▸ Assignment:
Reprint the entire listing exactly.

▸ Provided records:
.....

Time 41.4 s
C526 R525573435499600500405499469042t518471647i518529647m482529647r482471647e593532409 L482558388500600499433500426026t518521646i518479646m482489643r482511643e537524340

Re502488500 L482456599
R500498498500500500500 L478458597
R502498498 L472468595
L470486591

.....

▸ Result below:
Time 41.4 s
C526 R525573435499600500405499469042t518471647i518529647m482529647r482471647e593532409 L482558388500600499433500426026t518521646i518479646m482489643r482511643e537524340

Re502488500 L482456599
R500498498500500500500 L478458597
R502498498 L472468595
L470486591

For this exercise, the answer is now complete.